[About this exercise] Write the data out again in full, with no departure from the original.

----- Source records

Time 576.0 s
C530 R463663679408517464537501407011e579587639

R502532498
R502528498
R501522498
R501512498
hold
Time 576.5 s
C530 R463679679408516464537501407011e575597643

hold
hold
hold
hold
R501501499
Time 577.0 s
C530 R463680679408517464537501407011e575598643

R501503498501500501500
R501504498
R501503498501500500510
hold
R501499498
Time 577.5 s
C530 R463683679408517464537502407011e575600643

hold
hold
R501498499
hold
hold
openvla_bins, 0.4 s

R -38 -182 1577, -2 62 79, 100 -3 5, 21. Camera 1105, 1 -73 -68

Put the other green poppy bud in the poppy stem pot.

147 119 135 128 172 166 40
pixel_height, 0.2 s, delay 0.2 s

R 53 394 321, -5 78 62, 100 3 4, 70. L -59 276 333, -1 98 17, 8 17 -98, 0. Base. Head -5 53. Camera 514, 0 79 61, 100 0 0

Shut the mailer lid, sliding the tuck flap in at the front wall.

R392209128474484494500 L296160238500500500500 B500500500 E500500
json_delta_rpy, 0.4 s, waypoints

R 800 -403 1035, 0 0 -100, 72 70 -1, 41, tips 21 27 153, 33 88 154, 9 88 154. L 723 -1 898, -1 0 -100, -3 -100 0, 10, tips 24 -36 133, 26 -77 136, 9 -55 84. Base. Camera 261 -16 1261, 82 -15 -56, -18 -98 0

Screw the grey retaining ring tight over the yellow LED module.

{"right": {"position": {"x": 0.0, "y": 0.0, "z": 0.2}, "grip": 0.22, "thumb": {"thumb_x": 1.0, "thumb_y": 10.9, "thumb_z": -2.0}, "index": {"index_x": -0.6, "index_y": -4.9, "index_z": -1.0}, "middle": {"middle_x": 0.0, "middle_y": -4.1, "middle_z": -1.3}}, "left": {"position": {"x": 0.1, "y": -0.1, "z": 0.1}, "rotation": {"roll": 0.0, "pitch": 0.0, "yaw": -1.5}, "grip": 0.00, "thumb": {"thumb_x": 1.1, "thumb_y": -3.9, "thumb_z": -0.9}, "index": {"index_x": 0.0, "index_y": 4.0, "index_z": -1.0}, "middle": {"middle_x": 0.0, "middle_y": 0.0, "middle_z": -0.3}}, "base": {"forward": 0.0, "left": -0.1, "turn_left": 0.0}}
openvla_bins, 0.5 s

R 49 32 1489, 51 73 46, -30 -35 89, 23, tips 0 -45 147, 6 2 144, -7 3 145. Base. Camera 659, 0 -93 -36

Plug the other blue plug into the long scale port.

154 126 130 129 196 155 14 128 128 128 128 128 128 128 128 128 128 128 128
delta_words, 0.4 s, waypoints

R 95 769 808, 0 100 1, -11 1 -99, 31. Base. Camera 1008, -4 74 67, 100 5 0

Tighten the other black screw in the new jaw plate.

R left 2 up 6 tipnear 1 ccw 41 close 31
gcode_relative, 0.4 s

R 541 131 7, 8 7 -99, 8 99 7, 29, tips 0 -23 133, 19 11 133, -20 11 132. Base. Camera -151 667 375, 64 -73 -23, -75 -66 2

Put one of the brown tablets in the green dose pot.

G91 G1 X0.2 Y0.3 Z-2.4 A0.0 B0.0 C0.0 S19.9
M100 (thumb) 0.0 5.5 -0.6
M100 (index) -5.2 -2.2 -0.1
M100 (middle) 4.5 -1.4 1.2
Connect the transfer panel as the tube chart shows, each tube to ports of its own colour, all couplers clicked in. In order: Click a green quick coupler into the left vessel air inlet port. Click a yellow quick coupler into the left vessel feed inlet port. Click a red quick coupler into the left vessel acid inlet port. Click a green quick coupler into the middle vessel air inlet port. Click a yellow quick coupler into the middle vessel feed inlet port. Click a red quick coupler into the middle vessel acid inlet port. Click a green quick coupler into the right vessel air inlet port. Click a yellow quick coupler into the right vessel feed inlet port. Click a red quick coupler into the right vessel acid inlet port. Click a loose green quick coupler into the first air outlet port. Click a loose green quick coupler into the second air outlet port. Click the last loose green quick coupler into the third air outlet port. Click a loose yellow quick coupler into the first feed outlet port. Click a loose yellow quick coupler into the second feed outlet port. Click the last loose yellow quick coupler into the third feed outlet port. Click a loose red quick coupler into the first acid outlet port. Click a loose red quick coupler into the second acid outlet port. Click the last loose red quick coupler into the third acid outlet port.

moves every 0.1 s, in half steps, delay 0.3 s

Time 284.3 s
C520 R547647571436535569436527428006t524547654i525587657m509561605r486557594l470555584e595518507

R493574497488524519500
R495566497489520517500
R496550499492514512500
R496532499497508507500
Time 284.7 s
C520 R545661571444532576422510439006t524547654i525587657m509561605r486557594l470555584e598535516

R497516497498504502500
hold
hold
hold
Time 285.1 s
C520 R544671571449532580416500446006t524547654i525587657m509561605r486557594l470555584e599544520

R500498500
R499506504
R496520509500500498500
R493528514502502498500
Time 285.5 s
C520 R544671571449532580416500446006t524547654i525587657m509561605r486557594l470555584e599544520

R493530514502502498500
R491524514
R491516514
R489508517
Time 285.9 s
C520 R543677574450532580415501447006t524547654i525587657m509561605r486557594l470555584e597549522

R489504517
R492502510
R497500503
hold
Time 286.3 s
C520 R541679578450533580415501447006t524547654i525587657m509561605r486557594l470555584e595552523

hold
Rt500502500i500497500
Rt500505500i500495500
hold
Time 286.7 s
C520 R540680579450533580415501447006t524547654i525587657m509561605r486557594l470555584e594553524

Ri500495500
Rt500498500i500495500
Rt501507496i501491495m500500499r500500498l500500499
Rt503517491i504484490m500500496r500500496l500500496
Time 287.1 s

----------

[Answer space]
Time 576.0 s
C530 R463663679408517464537501407011e579587639

R502532498
R502528498
R501522498
R501512498
hold
Time 576.5 s
C530 R463679679408516464537501407011e575597643

hold
hold
hold
hold
R501501499
Time 577.0 s
C530 R463680679408517464537501407011e575598643

R501503498501500501500
R501504498
R501503498501500500510
hold
R501499498
Time 577.5 s
C530 R463683679408517464537502407011e575600643

hold
hold
R501498499
hold
hold
openvla_bins, 0.4 s

R -38 -182 1577, -2 62 79, 100 -3 5, 21. Camera 1105, 1 -73 -68

Put the other green poppy bud in the poppy stem pot.

147 119 135 128 172 166 40
pixel_height, 0.2 s, delay 0.2 s

R 53 394 321, -5 78 62, 100 3 4, 70. L -59 276 333, -1 98 17, 8 17 -98, 0. Base. Head -5 53. Camera 514, 0 79 61, 100 0 0

Shut the mailer lid, sliding the tuck flap in at the front wall.

R392209128474484494500 L296160238500500500500 B500500500 E500500
json_delta_rpy, 0.4 s, waypoints

R 800 -403 1035, 0 0 -100, 72 70 -1, 41, tips 21 27 153, 33 88 154, 9 88 154. L 723 -1 898, -1 0 -100, -3 -100 0, 10, tips 24 -36 133, 26 -77 136, 9 -55 84. Base. Camera 261 -16 1261, 82 -15 -56, -18 -98 0

Screw the grey retaining ring tight over the yellow LED module.

{"right": {"position": {"x": 0.0, "y": 0.0, "z": 0.2}, "grip": 0.22, "thumb": {"thumb_x": 1.0, "thumb_y": 10.9, "thumb_z": -2.0}, "index": {"index_x": -0.6, "index_y": -4.9, "index_z": -1.0}, "middle": {"middle_x": 0.0, "middle_y": -4.1, "middle_z": -1.3}}, "left": {"position": {"x": 0.1, "y": -0.1, "z": 0.1}, "rotation": {"roll": 0.0, "pitch": 0.0, "yaw": -1.5}, "grip": 0.00, "thumb": {"thumb_x": 1.1, "thumb_y": -3.9, "thumb_z": -0.9}, "index": {"index_x": 0.0, "index_y": 4.0, "index_z": -1.0}, "middle": {"middle_x": 0.0, "middle_y": 0.0, "middle_z": -0.3}}, "base": {"forward": 0.0, "left": -0.1, "turn_left": 0.0}}
openvla_bins, 0.5 s

R 49 32 1489, 51 73 46, -30 -35 89, 23, tips 0 -45 147, 6 2 144, -7 3 145. Base. Camera 659, 0 -93 -36

Plug the other blue plug into the long scale port.

154 126 130 129 196 155 14 128 128 128 128 128 128 128 128 128 128 128 128
delta_words, 0.4 s, waypoints

R 95 769 808, 0 100 1, -11 1 -99, 31. Base. Camera 1008, -4 74 67, 100 5 0

Tighten the other black screw in the new jaw plate.

R left 2 up 6 tipnear 1 ccw 41 close 31
gcode_relative, 0.4 s

R 541 131 7, 8 7 -99, 8 99 7, 29, tips 0 -23 133, 19 11 133, -20 11 132. Base. Camera -151 667 375, 64 -73 -23, -75 -66 2

Put one of the brown tablets in the green dose pot.

G91 G1 X0.2 Y0.3 Z-2.4 A0.0 B0.0 C0.0 S19.9
M100 (thumb) 0.0 5.5 -0.6
M100 (index) -5.2 -2.2 -0.1
M100 (middle) 4.5 -1.4 1.2
Connect the transfer panel as the tube chart shows, each tube to ports of its own colour, all couplers clicked in. In order: Click a green quick coupler into the left vessel air inlet port. Click a yellow quick coupler into the left vessel feed inlet port. Click a red quick coupler into the left vessel acid inlet port. Click a green quick coupler into the middle vessel air inlet port. Click a yellow quick coupler into the middle vessel feed inlet port. Click a red quick coupler into the middle vessel acid inlet port. Click a green quick coupler into the right vessel air inlet port. Click a yellow quick coupler into the right vessel feed inlet port. Click a red quick coupler into the right vessel acid inlet port. Click a loose green quick coupler into the first air outlet port. Click a loose green quick coupler into the second air outlet port. Click the last loose green quick coupler into the third air outlet port. Click a loose yellow quick coupler into the first feed outlet port. Click a loose yellow quick coupler into the second feed outlet port. Click the last loose yellow quick coupler into the third feed outlet port. Click a loose red quick coupler into the first acid outlet port. Click a loose red quick coupler into the second acid outlet port. Click the last loose red quick coupler into the third acid outlet port.

moves every 0.1 s, in half steps, delay 0.3 s

Time 284.3 s
C520 R547647571436535569436527428006t524547654i525587657m509561605r486557594l470555584e595518507

R493574497488524519500
R495566497489520517500
R496550499492514512500
R496532499497508507500
Time 284.7 s
C520 R545661571444532576422510439006t524547654i525587657m509561605r486557594l470555584e598535516

R497516497498504502500
hold
hold
hold
Time 285.1 s
C520 R544671571449532580416500446006t524547654i525587657m509561605r486557594l470555584e599544520

R500498500
R499506504
R496520509500500498500
R493528514502502498500
Time 285.5 s
C520 R544671571449532580416500446006t524547654i525587657m509561605r486557594l470555584e599544520

R493530514502502498500
R491524514
R491516514
R489508517
Time 285.9 s
C520 R543677574450532580415501447006t524547654i525587657m509561605r486557594l470555584e597549522

R489504517
R492502510
R497500503
hold
Time 286.3 s
C520 R541679578450533580415501447006t524547654i525587657m509561605r486557594l470555584e595552523

hold
Rt500502500i500497500
Rt500505500i500495500
hold
Time 286.7 s
C520 R540680579450533580415501447006t524547654i525587657m509561605r486557594l470555584e594553524

Ri500495500
Rt500498500i500495500
Rt501507496i501491495m500500499r500500498l500500499
Rt503517491i504484490m500500496r500500496l500500496
Time 287.1 s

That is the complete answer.